Thank you for adding the model_parameter documentation.

Regarding the paper:

The word count of your paper is 2121. However, JOSS recommends a paper length of 250-1000 words. Do you see any possibility to shorten it? Some suggestions:

doriannblain commented 1 month ago

@spectralcode

About the variable name issue, I think you got your errors because you have the main version (3.0.7) installed, as indicated by from your .out file names. Please be sure to use the alpha of version 3.1.0 from the JOSS branch. This is how using emission_geometry should looks:

Successfully loaded all opacities
Emission, run 1/7
/mnt/c/Users/doria/OneDrive/Documents/programs/Python/petitRADTRANS/petitRADTRANS/radtrans.py:2911: FutureWarning: 'emission_geometry' is deprecated and will be removed in a future update. Use 'irradiation_geometry' instead
  warnings.warn(
Loading PHOENIX star table in file '/home/dblain/petitRADTRANS/input_data/stellar_spectra/phoenix/phoenix.startable.petitRADTRANS.h5'... Done.
Emission, run 2/7

As for the .out files themselves, I do not see anything suspicious. The different functions relative execution times are similar in my case, so this should just be a matter of hardware or setup performance.
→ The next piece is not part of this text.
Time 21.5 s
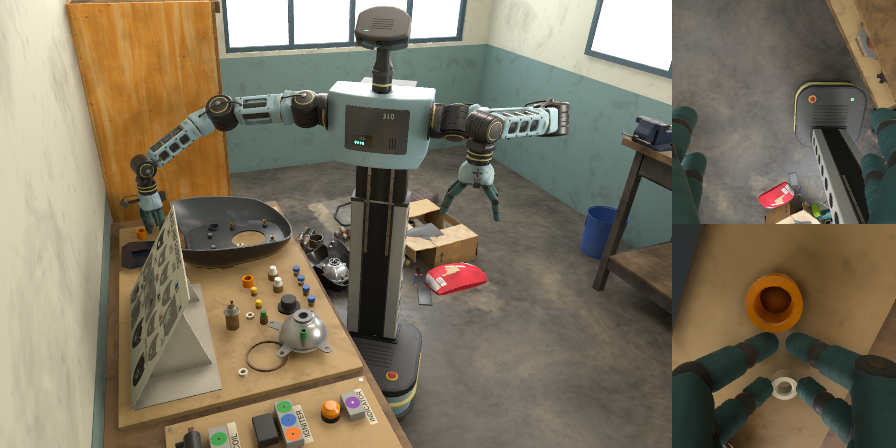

Note that I got these results running Debian on a Windows machine through WSL. Maybe you are indeed using a less performant way of hosting your linux OS.

Thanks for your comments on the paper. We will fix the typos and add the comparison with other softwares (EDIT: at a first glance it seems that only ATMOSPHERIX may have a similar, less developed feature implemented).

However, JOSS recommends a paper length of 250-1000 words.

We were aware of this recommendation but I have seen some JOSS articles with similar word counts. Nevertheless, we could maybe condense some sections as you suggested. About the petitRADTRANS 3 update, maybe we should add more explicitly that the full implementation of SpectralModel was in this update, this way this section may seem a bit less out-of-place.

doriannblain commented 3 weeks ago

@editorialbot generate pdf

editorialbot commented 3 weeks ago

:point_right::page_facing_up: Download article proof :page_facing_up: View article proof on GitHub :page_facing_up: :point_left:

doriannblain commented 3 weeks ago

@spectralcode, we have added a quick comparison with other works and very slightly reduced the number of words. I hope that will be sufficient.

spectralcode commented 3 weeks ago

About the variable name issue, I think you got your errors because you have the main version (3.0.7) installed,

Yes, you are right. This was the issue.

Also, thank you for making the changes. Overall, great work! I recommend your submission for publication.

mbobra commented 3 weeks ago

Thank you so very much for your thorough review, @spectralcode! Your volunteer time keeps JOSS running and the JOSS team appreciates it very much ☀️

mbobra commented 3 weeks ago

@doriannblain Just a quick programming note about timing -- Ben Hord is tied up for the next month or so, and will have his review complete by October 1.